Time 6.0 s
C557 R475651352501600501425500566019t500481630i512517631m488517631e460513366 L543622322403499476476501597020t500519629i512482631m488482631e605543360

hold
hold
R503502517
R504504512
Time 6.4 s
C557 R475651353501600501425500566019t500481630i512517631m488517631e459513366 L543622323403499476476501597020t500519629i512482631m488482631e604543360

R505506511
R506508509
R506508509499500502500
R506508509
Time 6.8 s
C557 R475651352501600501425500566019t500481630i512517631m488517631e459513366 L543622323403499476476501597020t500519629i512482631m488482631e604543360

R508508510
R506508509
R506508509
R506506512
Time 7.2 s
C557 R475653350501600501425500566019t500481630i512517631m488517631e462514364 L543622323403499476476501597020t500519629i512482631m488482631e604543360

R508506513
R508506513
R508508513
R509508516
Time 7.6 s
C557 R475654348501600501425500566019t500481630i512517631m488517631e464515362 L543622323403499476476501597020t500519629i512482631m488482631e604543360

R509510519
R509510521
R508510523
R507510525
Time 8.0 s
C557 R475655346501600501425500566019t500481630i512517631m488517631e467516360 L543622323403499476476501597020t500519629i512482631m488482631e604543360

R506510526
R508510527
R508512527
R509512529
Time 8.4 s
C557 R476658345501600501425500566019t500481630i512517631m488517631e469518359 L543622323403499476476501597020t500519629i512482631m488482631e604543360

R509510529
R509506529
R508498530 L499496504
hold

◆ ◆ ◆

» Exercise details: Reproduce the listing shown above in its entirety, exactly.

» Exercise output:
Time 6.0 s
C557 R475651352501600501425500566019t500481630i512517631m488517631e460513366 L543622322403499476476501597020t500519629i512482631m488482631e605543360

hold
hold
R503502517
R504504512
Time 6.4 s
C557 R475651353501600501425500566019t500481630i512517631m488517631e459513366 L543622323403499476476501597020t500519629i512482631m488482631e604543360

R505506511
R506508509
R506508509499500502500
R506508509
Time 6.8 s
C557 R475651352501600501425500566019t500481630i512517631m488517631e459513366 L543622323403499476476501597020t500519629i512482631m488482631e604543360

R508508510
R506508509
R506508509
R506506512
Time 7.2 s
C557 R475653350501600501425500566019t500481630i512517631m488517631e462514364 L543622323403499476476501597020t500519629i512482631m488482631e604543360

R508506513
R508506513
R508508513
R509508516
Time 7.6 s
C557 R475654348501600501425500566019t500481630i512517631m488517631e464515362 L543622323403499476476501597020t500519629i512482631m488482631e604543360

R509510519
R509510521
R508510523
R507510525
Time 8.0 s
C557 R475655346501600501425500566019t500481630i512517631m488517631e467516360 L543622323403499476476501597020t500519629i512482631m488482631e604543360

R506510526
R508510527
R508512527
R509512529
Time 8.4 s
C557 R476658345501600501425500566019t500481630i512517631m488517631e469518359 L543622323403499476476501597020t500519629i512482631m488482631e604543360

R509510529
R509506529
R508498530 L499496504
hold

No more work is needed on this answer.